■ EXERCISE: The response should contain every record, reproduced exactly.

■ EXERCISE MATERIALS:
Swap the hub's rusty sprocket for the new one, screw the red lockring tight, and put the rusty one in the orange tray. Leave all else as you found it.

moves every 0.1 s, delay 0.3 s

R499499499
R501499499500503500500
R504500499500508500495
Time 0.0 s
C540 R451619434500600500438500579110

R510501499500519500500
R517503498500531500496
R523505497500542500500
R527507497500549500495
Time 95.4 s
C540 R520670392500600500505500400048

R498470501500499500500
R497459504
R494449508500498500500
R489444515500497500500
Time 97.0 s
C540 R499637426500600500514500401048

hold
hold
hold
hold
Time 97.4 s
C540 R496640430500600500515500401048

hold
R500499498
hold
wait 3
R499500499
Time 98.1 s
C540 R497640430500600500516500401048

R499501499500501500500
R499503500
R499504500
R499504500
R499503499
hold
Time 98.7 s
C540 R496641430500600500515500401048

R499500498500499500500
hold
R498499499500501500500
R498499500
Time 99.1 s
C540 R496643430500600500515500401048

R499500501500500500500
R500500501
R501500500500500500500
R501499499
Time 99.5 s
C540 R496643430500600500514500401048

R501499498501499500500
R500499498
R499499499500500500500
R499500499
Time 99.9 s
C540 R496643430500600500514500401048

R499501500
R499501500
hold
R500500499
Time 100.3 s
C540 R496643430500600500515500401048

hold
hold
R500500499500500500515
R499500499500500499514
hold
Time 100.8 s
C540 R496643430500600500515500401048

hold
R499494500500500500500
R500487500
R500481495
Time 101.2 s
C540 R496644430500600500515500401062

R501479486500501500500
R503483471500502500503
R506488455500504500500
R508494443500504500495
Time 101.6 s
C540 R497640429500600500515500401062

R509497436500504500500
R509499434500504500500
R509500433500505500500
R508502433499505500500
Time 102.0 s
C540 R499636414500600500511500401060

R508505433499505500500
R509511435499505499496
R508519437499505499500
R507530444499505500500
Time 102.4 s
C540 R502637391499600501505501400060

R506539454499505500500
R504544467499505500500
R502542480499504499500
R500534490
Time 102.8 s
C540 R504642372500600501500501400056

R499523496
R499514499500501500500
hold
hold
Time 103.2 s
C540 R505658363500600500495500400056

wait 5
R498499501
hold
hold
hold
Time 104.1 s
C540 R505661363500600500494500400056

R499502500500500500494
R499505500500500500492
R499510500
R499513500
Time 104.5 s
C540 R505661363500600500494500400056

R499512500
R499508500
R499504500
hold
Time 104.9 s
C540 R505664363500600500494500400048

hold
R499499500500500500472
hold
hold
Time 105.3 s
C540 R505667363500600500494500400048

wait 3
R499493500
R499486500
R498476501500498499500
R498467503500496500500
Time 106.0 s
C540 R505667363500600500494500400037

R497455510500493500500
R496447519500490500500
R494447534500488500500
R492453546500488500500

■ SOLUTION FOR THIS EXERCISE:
Swap the hub's rusty sprocket for the new one, screw the red lockring tight, and put the rusty one in the orange tray. Leave all else as you found it.

moves every 0.1 s, delay 0.3 s

R499499499
R501499499500503500500
R504500499500508500495
Time 0.0 s
C540 R451619434500600500438500579110

R510501499500519500500
R517503498500531500496
R523505497500542500500
R527507497500549500495
Time 95.4 s
C540 R520670392500600500505500400048

R498470501500499500500
R497459504
R494449508500498500500
R489444515500497500500
Time 97.0 s
C540 R499637426500600500514500401048

hold
hold
hold
hold
Time 97.4 s
C540 R496640430500600500515500401048

hold
R500499498
hold
wait 3
R499500499
Time 98.1 s
C540 R497640430500600500516500401048

R499501499500501500500
R499503500
R499504500
R499504500
R499503499
hold
Time 98.7 s
C540 R496641430500600500515500401048

R499500498500499500500
hold
R498499499500501500500
R498499500
Time 99.1 s
C540 R496643430500600500515500401048

R499500501500500500500
R500500501
R501500500500500500500
R501499499
Time 99.5 s
C540 R496643430500600500514500401048

R501499498501499500500
R500499498
R499499499500500500500
R499500499
Time 99.9 s
C540 R496643430500600500514500401048

R499501500
R499501500
hold
R500500499
Time 100.3 s
C540 R496643430500600500515500401048

hold
hold
R500500499500500500515
R499500499500500499514
hold
Time 100.8 s
C540 R496643430500600500515500401048

hold
R499494500500500500500
R500487500
R500481495
Time 101.2 s
C540 R496644430500600500515500401062

R501479486500501500500
R503483471500502500503
R506488455500504500500
R508494443500504500495
Time 101.6 s
C540 R497640429500600500515500401062

R509497436500504500500
R509499434500504500500
R509500433500505500500
R508502433499505500500
Time 102.0 s
C540 R499636414500600500511500401060

R508505433499505500500
R509511435499505499496
R508519437499505499500
R507530444499505500500
Time 102.4 s
C540 R502637391499600501505501400060

R506539454499505500500
R504544467499505500500
R502542480499504499500
R500534490
Time 102.8 s
C540 R504642372500600501500501400056

R499523496
R499514499500501500500
hold
hold
Time 103.2 s
C540 R505658363500600500495500400056

wait 5
R498499501
hold
hold
hold
Time 104.1 s
C540 R505661363500600500494500400056

R499502500500500500494
R499505500500500500492
R499510500
R499513500
Time 104.5 s
C540 R505661363500600500494500400056

R499512500
R499508500
R499504500
hold
Time 104.9 s
C540 R505664363500600500494500400048

hold
R499499500500500500472
hold
hold
Time 105.3 s
C540 R505667363500600500494500400048

wait 3
R499493500
R499486500
R498476501500498499500
R498467503500496500500
Time 106.0 s
C540 R505667363500600500494500400037

R497455510500493500500
R496447519500490500500
R494447534500488500500
R492453546500488500500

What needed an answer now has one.